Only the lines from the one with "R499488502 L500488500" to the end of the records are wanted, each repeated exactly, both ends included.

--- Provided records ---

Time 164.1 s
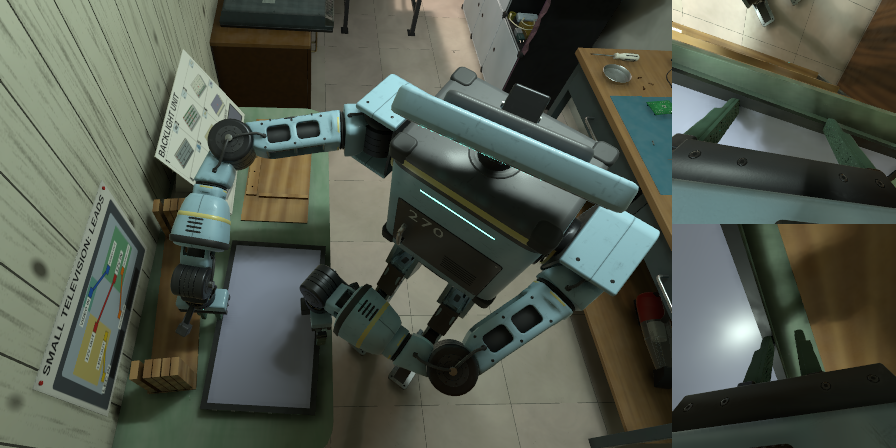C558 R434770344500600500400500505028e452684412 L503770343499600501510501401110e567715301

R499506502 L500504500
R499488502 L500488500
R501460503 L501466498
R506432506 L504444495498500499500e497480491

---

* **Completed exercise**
R499488502 L500488500
R501460503 L501466498
R506432506 L504444495498500499500e497480491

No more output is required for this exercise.